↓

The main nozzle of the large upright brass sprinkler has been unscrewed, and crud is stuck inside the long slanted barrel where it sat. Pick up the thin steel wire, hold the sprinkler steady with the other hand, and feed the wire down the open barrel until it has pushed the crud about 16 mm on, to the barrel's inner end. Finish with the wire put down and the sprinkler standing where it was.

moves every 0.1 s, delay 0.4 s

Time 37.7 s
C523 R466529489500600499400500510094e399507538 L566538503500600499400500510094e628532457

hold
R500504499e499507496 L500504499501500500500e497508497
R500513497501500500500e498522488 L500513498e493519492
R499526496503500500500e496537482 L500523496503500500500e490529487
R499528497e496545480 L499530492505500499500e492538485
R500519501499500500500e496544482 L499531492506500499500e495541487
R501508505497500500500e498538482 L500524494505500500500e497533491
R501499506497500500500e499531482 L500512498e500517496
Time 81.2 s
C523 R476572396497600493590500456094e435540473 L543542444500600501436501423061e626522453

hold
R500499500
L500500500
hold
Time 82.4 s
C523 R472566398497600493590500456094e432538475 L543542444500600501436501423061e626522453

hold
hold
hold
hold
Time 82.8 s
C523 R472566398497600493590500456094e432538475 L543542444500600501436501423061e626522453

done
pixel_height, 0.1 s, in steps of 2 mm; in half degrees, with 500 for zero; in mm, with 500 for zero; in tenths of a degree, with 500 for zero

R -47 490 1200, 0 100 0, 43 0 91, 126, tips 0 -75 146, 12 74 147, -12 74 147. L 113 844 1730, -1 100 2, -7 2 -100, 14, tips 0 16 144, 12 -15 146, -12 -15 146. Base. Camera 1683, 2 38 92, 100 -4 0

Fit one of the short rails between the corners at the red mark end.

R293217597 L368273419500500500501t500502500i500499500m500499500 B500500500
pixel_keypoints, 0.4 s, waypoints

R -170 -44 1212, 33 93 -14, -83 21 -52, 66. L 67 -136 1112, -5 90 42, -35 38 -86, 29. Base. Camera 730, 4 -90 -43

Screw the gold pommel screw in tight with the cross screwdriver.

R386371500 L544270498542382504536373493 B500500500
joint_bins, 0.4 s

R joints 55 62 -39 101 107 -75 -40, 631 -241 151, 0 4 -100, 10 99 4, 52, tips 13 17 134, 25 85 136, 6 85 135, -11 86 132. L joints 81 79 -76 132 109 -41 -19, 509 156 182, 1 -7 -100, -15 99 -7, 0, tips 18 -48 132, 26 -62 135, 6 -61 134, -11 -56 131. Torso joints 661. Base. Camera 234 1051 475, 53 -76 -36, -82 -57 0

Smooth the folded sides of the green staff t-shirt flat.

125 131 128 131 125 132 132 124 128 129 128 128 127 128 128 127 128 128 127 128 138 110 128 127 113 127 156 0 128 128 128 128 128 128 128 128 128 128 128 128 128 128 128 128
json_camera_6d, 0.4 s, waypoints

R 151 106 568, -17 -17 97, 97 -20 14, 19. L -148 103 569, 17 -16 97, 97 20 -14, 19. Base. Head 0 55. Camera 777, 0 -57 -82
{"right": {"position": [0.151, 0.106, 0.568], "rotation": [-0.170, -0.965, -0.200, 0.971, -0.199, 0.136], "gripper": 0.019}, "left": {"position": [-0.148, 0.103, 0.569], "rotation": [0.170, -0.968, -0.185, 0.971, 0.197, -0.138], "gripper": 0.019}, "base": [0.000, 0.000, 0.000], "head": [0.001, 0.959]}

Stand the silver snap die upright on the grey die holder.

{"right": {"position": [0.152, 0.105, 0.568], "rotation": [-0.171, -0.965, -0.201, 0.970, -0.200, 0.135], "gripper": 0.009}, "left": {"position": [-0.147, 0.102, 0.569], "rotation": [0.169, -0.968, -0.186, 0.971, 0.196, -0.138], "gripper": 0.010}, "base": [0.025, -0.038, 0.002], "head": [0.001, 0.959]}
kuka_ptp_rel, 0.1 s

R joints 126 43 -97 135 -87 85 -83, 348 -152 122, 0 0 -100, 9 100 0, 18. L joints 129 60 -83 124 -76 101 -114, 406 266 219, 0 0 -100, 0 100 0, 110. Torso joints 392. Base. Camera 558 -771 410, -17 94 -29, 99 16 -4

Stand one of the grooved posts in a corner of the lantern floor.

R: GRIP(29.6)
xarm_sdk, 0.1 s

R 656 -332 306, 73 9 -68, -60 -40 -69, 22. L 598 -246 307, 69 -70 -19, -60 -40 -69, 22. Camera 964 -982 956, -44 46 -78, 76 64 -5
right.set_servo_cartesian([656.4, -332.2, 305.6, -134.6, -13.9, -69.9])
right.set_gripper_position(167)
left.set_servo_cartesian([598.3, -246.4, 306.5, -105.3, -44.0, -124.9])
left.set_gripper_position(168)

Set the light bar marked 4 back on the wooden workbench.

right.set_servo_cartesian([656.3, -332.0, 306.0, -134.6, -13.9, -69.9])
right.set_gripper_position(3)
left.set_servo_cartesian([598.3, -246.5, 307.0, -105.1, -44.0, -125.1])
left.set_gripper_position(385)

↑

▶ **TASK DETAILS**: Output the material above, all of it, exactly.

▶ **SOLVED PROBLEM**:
The main nozzle of the large upright brass sprinkler has been unscrewed, and crud is stuck inside the long slanted barrel where it sat. Pick up the thin steel wire, hold the sprinkler steady with the other hand, and feed the wire down the open barrel until it has pushed the crud about 16 mm on, to the barrel's inner end. Finish with the wire put down and the sprinkler standing where it was.

moves every 0.1 s, delay 0.4 s

Time 37.7 s
C523 R466529489500600499400500510094e399507538 L566538503500600499400500510094e628532457

hold
R500504499e499507496 L500504499501500500500e497508497
R500513497501500500500e498522488 L500513498e493519492
R499526496503500500500e496537482 L500523496503500500500e490529487
R499528497e496545480 L499530492505500499500e492538485
R500519501499500500500e496544482 L499531492506500499500e495541487
R501508505497500500500e498538482 L500524494505500500500e497533491
R501499506497500500500e499531482 L500512498e500517496
Time 81.2 s
C523 R476572396497600493590500456094e435540473 L543542444500600501436501423061e626522453

hold
R500499500
L500500500
hold
Time 82.4 s
C523 R472566398497600493590500456094e432538475 L543542444500600501436501423061e626522453

hold
hold
hold
hold
Time 82.8 s
C523 R472566398497600493590500456094e432538475 L543542444500600501436501423061e626522453

done
pixel_height, 0.1 s, in steps of 2 mm; in half degrees, with 500 for zero; in mm, with 500 for zero; in tenths of a degree, with 500 for zero

R -47 490 1200, 0 100 0, 43 0 91, 126, tips 0 -75 146, 12 74 147, -12 74 147. L 113 844 1730, -1 100 2, -7 2 -100, 14, tips 0 16 144, 12 -15 146, -12 -15 146. Base. Camera 1683, 2 38 92, 100 -4 0

Fit one of the short rails between the corners at the red mark end.

R293217597 L368273419500500500501t500502500i500499500m500499500 B500500500
pixel_keypoints, 0.4 s, waypoints

R -170 -44 1212, 33 93 -14, -83 21 -52, 66. L 67 -136 1112, -5 90 42, -35 38 -86, 29. Base. Camera 730, 4 -90 -43

Screw the gold pommel screw in tight with the cross screwdriver.

R386371500 L544270498542382504536373493 B500500500
joint_bins, 0.4 s

R joints 55 62 -39 101 107 -75 -40, 631 -241 151, 0 4 -100, 10 99 4, 52, tips 13 17 134, 25 85 136, 6 85 135, -11 86 132. L joints 81 79 -76 132 109 -41 -19, 509 156 182, 1 -7 -100, -15 99 -7, 0, tips 18 -48 132, 26 -62 135, 6 -61 134, -11 -56 131. Torso joints 661. Base. Camera 234 1051 475, 53 -76 -36, -82 -57 0

Smooth the folded sides of the green staff t-shirt flat.

125 131 128 131 125 132 132 124 128 129 128 128 127 128 128 127 128 128 127 128 138 110 128 127 113 127 156 0 128 128 128 128 128 128 128 128 128 128 128 128 128 128 128 128
json_camera_6d, 0.4 s, waypoints

R 151 106 568, -17 -17 97, 97 -20 14, 19. L -148 103 569, 17 -16 97, 97 20 -14, 19. Base. Head 0 55. Camera 777, 0 -57 -82
{"right": {"position": [0.151, 0.106, 0.568], "rotation": [-0.170, -0.965, -0.200, 0.971, -0.199, 0.136], "gripper": 0.019}, "left": {"position": [-0.148, 0.103, 0.569], "rotation": [0.170, -0.968, -0.185, 0.971, 0.197, -0.138], "gripper": 0.019}, "base": [0.000, 0.000, 0.000], "head": [0.001, 0.959]}

Stand the silver snap die upright on the grey die holder.

{"right": {"position": [0.152, 0.105, 0.568], "rotation": [-0.171, -0.965, -0.201, 0.970, -0.200, 0.135], "gripper": 0.009}, "left": {"position": [-0.147, 0.102, 0.569], "rotation": [0.169, -0.968, -0.186, 0.971, 0.196, -0.138], "gripper": 0.010}, "base": [0.025, -0.038, 0.002], "head": [0.001, 0.959]}
kuka_ptp_rel, 0.1 s

R joints 126 43 -97 135 -87 85 -83, 348 -152 122, 0 0 -100, 9 100 0, 18. L joints 129 60 -83 124 -76 101 -114, 406 266 219, 0 0 -100, 0 100 0, 110. Torso joints 392. Base. Camera 558 -771 410, -17 94 -29, 99 16 -4

Stand one of the grooved posts in a corner of the lantern floor.

R: GRIP(29.6)
xarm_sdk, 0.1 s

R 656 -332 306, 73 9 -68, -60 -40 -69, 22. L 598 -246 307, 69 -70 -19, -60 -40 -69, 22. Camera 964 -982 956, -44 46 -78, 76 64 -5
right.set_servo_cartesian([656.4, -332.2, 305.6, -134.6, -13.9, -69.9])
right.set_gripper_position(167)
left.set_servo_cartesian([598.3, -246.4, 306.5, -105.3, -44.0, -124.9])
left.set_gripper_position(168)

Set the light bar marked 4 back on the wooden workbench.

right.set_servo_cartesian([656.3, -332.0, 306.0, -134.6, -13.9, -69.9])
right.set_gripper_position(3)
left.set_servo_cartesian([598.3, -246.5, 307.0, -105.1, -44.0, -125.1])
left.set_gripper_position(385)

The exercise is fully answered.